Youth Groups May Get Bigger Fairgrounds Discount
The gnashing of teeth from kids clubs that use Spokane’s fairgrounds soon may be silenced.
For two years, nonprofit youth groups have warned that the county’s policy of charging them half-price for renting the fairgrounds might force them to eliminate shows or move into other counties. Now, county commissioners may cut the fee to 20 percent of what they charge everyone else.
“I’m really, really tickled with this proposal,” said Treva Norris, business manager of the annual Spokane Junior Livestock Show.
But other aspects of the rate structure proposed by the fairgrounds advisory committee don’t tickle those who testified at a commissioners’ hearing Tuesday night.
Commissioners said they’ll decide in two weeks whether to adopt the changes.
The advisory board suggested charging promoters a fee for parking, ranging from $18 a day for groups that rent the small goat barn to $519 if the massive exhibit hall is rented. It would be up to promoters to pass on that cost to the people who come to their shows.
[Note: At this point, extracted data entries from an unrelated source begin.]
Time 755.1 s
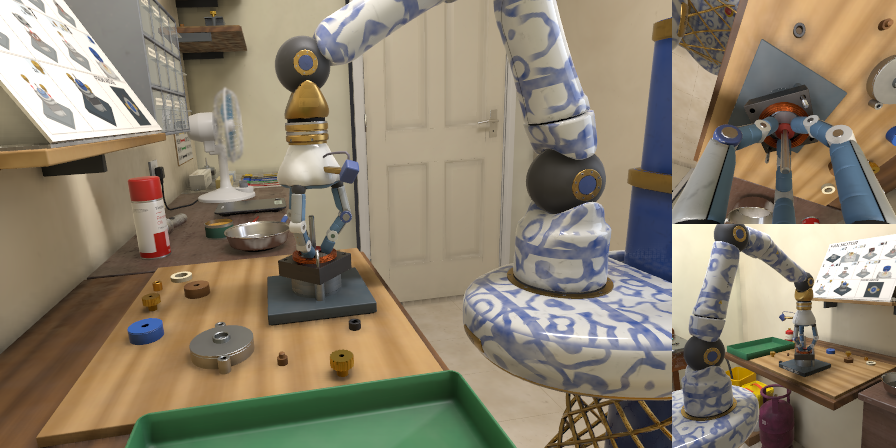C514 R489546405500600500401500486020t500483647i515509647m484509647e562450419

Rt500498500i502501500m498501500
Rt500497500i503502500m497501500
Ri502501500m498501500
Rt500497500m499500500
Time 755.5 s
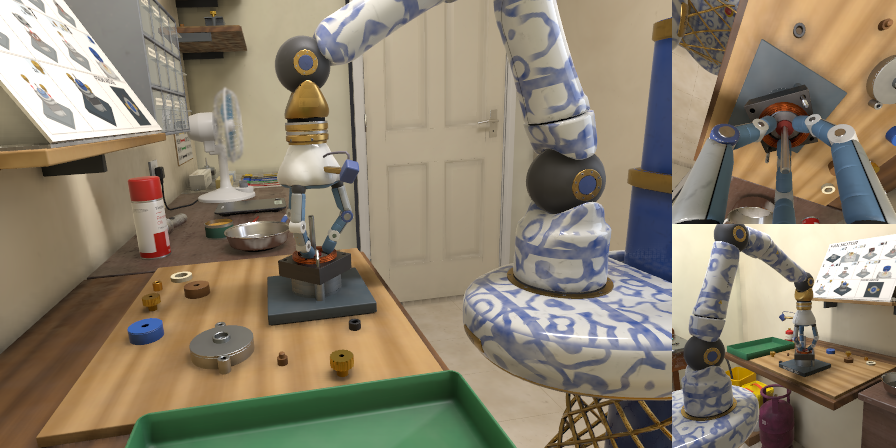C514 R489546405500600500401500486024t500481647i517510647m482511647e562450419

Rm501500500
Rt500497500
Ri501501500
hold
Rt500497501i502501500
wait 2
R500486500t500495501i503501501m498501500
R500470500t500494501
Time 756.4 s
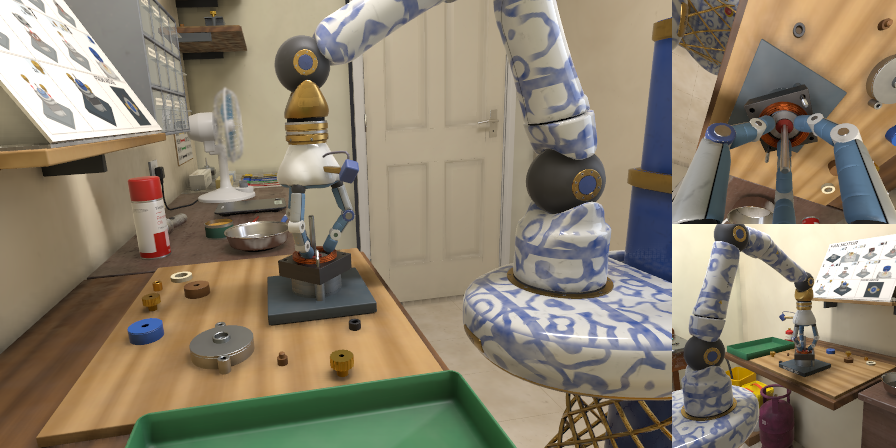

Camping at the fairgrounds would cost $7 to $15 a night under the proposal, depending on whether the camper requires water and electricity. Currently, the county charges $10 a night, whether visitors shiver in pup tents or sleep in RVs equipped like homes.
The parking fee would have raised $100,000 for parking lot pavement and maintenance had it been in place last year. About $2,200 of that money would have come from the Game Fish Show, said show director Russ Oberlander.
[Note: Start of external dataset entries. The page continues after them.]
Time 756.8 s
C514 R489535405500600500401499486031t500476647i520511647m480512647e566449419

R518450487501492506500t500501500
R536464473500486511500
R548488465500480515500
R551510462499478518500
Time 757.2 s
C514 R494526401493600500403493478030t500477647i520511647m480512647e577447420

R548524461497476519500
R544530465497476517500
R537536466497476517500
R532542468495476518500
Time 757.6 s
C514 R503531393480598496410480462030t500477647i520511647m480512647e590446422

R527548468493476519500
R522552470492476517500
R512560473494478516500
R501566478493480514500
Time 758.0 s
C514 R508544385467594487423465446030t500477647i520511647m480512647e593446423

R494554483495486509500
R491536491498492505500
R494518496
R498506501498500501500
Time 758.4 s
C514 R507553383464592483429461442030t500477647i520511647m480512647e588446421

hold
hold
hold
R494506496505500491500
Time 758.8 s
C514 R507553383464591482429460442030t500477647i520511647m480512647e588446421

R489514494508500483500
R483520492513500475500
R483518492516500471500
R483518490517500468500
“That’d be more than one-third of a fishing dock at Bear Lake or at Fish Lake,” said Oberlander, listing projects the Spokane Walleye Club has funded with money made at the annual fishing show.
Promoters couldn’t possibly charge customers a parking fee, said Richard True, organizer of the annual Inland Empire Toy Extravaganza, which is at the fairgrounds.
“I don’t care how much paint they put up, the glory of the … fairgrounds is the free parking,” True told commissioners.
Nonprofit youth groups would get a 25 percent break on the camping fee and an 80 percent break on parking, under the proposal.
That’s still too much, said Jim Wentland, a volunteer at the Junior Livestock Show. He warned that the 700 or more farm families who attend the show - some from as far away as Montana - will balk at the fees.
For 60 years, the county charged nothing - or just enough to cover some expenses - when shows at the fairgrounds benefited children. Organizers of the Junior Livestock Show - which lasts four days and uses eight buildings - paid just $2,500 to $3,000 to cover janitorial costs.
Commissioners in 1996 decided the county no longer should offer use of the fairgrounds - or any county facilities - for less than it costs the county for set-up, clean-up and utilities. Doing otherwise violated state constitutional prohibitions against “gifting” public property, commissioners said.
The fee was set at half the full rate, upping the livestock show’s bill to about $18,000 a year. Other groups, such as 4-H and horse clubs, also saw their rates climb astronomically and threatened to find new venues for their competitions.
The proposed rate change reflects the county’s actual cost of setting up the shows, paying utilities and cleaning up afterward, fairgrounds manager Dolly Hughes said. Groups can cut the cost still more by doing some of the work themselves.
Norris said she wasn’t yet sure how much the Junior Livestock Show will save under the new rate structure.
The show is partly funded through the pari-mutuel tax collected on bets placed on horse races. But the show’s share of that tax has slumped about $6,000 in recent years, Norris said.